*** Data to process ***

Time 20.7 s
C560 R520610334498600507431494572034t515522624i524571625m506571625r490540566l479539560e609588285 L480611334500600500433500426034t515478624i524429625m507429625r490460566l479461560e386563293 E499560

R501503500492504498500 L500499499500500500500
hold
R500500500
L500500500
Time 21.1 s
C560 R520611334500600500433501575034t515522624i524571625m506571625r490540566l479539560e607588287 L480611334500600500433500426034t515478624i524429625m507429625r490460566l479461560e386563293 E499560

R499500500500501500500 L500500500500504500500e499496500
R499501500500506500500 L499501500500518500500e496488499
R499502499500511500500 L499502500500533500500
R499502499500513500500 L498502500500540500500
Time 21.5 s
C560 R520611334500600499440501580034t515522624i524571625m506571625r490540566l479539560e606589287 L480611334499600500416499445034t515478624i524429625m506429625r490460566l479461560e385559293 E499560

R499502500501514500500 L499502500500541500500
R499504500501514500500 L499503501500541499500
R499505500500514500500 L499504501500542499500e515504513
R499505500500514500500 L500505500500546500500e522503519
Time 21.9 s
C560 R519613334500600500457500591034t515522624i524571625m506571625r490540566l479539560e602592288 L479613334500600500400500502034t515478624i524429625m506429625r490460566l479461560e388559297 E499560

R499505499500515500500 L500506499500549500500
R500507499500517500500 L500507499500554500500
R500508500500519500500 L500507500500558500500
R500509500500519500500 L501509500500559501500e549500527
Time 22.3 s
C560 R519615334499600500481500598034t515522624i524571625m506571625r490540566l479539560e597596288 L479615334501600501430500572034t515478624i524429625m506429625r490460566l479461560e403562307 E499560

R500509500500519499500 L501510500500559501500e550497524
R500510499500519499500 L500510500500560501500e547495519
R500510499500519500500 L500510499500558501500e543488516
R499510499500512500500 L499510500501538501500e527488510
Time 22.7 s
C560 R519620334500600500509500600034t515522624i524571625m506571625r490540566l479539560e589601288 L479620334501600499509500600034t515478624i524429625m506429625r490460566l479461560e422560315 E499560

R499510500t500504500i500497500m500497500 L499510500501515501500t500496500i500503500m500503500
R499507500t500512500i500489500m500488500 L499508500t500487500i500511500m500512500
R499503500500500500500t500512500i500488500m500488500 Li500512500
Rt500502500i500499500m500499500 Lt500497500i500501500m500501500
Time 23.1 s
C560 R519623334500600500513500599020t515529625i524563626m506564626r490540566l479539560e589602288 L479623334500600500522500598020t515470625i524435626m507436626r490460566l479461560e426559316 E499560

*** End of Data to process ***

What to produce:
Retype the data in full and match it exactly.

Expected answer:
Time 20.7 s
C560 R520610334498600507431494572034t515522624i524571625m506571625r490540566l479539560e609588285 L480611334500600500433500426034t515478624i524429625m507429625r490460566l479461560e386563293 E499560

R501503500492504498500 L500499499500500500500
hold
R500500500
L500500500
Time 21.1 s
C560 R520611334500600500433501575034t515522624i524571625m506571625r490540566l479539560e607588287 L480611334500600500433500426034t515478624i524429625m507429625r490460566l479461560e386563293 E499560

R499500500500501500500 L500500500500504500500e499496500
R499501500500506500500 L499501500500518500500e496488499
R499502499500511500500 L499502500500533500500
R499502499500513500500 L498502500500540500500
Time 21.5 s
C560 R520611334500600499440501580034t515522624i524571625m506571625r490540566l479539560e606589287 L480611334499600500416499445034t515478624i524429625m506429625r490460566l479461560e385559293 E499560

R499502500501514500500 L499502500500541500500
R499504500501514500500 L499503501500541499500
R499505500500514500500 L499504501500542499500e515504513
R499505500500514500500 L500505500500546500500e522503519
Time 21.9 s
C560 R519613334500600500457500591034t515522624i524571625m506571625r490540566l479539560e602592288 L479613334500600500400500502034t515478624i524429625m506429625r490460566l479461560e388559297 E499560

R499505499500515500500 L500506499500549500500
R500507499500517500500 L500507499500554500500
R500508500500519500500 L500507500500558500500
R500509500500519500500 L501509500500559501500e549500527
Time 22.3 s
C560 R519615334499600500481500598034t515522624i524571625m506571625r490540566l479539560e597596288 L479615334501600501430500572034t515478624i524429625m506429625r490460566l479461560e403562307 E499560

R500509500500519499500 L501510500500559501500e550497524
R500510499500519499500 L500510500500560501500e547495519
R500510499500519500500 L500510499500558501500e543488516
R499510499500512500500 L499510500501538501500e527488510
Time 22.7 s
C560 R519620334500600500509500600034t515522624i524571625m506571625r490540566l479539560e589601288 L479620334501600499509500600034t515478624i524429625m506429625r490460566l479461560e422560315 E499560

R499510500t500504500i500497500m500497500 L499510500501515501500t500496500i500503500m500503500
R499507500t500512500i500489500m500488500 L499508500t500487500i500511500m500512500
R499503500500500500500t500512500i500488500m500488500 Li500512500
Rt500502500i500499500m500499500 Lt500497500i500501500m500501500
Time 23.1 s
C560 R519623334500600500513500599020t515529625i524563626m506564626r490540566l479539560e589602288 L479623334500600500522500598020t515470625i524435626m507436626r490460566l479461560e426559316 E499560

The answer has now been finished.